Namun, di sisi lain, pada faktor eksternal, lanjut Riefky, BI juga harus tetap menjaga stabilitas nilai tukar mata uang rupiah. Analisi Riefky menunjukkan, rupiah cenderung bergerak sideways karena investor mempertimbangkan perkembangan terakhir dalam kasus Covid-19 dan bagaimana sikap bank sentral AS atau The Fed.
”Untuk menjaga nilai tukar dan stabilitas keuangan di bawah ketidakpastian krisis Covid-19, kami melihat BI perlu menahan suku bunga kebijakan di 3,50 persen bulan ini,” ujar Riefky.
Stabilitas dan pemulihan
Dikemukakan terpisah, Ketua Dewan Komisioner Otoritas Jasa Keuangan (OJK) Wimboh Santoso menjelaskan, kebijakan OJK selama pandemi ini akan fokus pada dua hal, yakni menjaga stabilitas sistem keuangan dan mendorong pemulihan ekonomi.
”Untuk mempertahankan momentum pemulihan ekonomi dan menjaga stabilitas sistem keuangan saat ini, kami mengeluarkan sejumlah kebijakan strategis bekerja sama dengan BI dan pemerintah,” ujar Wimboh, Rabu.

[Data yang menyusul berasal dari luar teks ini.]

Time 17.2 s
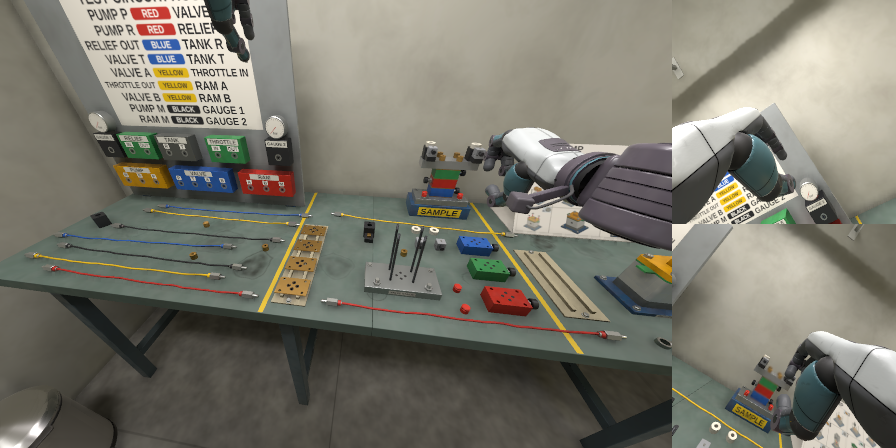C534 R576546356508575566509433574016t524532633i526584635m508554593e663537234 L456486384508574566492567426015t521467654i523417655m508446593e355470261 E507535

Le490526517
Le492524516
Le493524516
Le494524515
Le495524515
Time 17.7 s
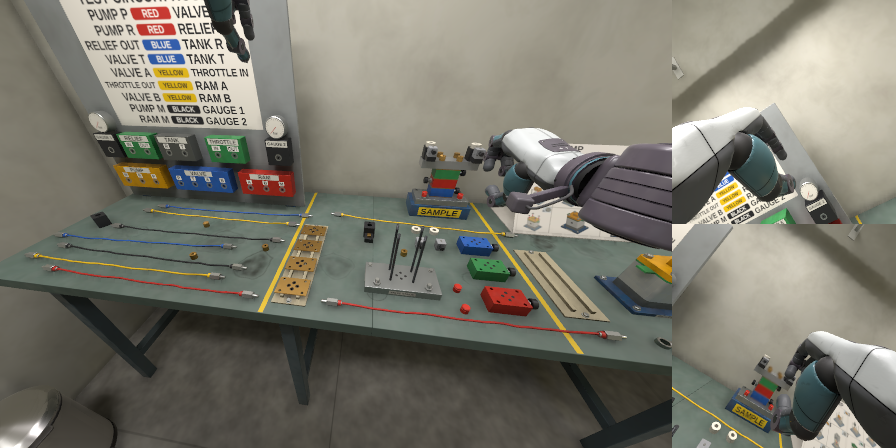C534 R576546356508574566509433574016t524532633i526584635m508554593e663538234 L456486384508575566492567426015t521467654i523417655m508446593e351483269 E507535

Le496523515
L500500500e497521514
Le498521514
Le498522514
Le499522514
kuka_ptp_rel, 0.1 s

Kebijakan strategis itu, antara lain, mengawal pelaksanaan PPKM darurat khususnya yang terkait pelaksanaan sektor jasa keuangan yang termasuk dalam sektor esensial serta mempercepat implementasi dan distribusi vaksinasi.

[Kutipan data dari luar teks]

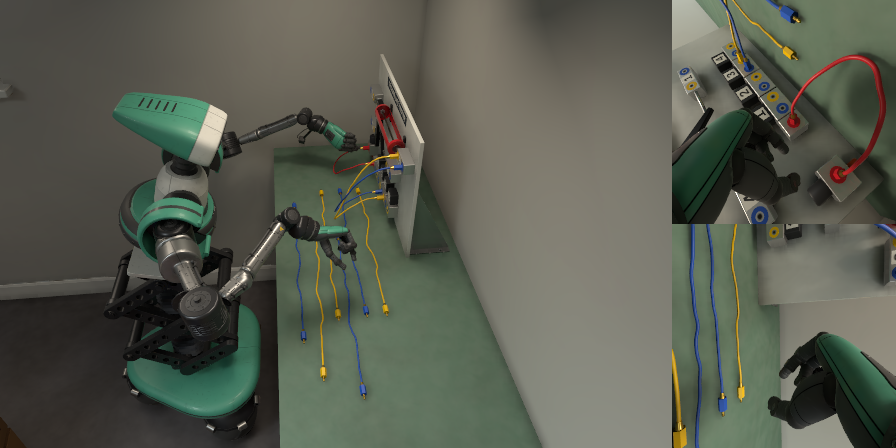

Selain itu, mempercepat belanja pemerintah pusat dan daerah sebagai kebijakan dari sisi fiskal. OJK juga mengakselerasi hilirisasi ekonomi dan keuangan digital. Juga peningkatan penetrasi layanan keuangan dan pendalaman pasar keuangan serta mendorong berkembangnya industri keuangan yang berkelanjutan.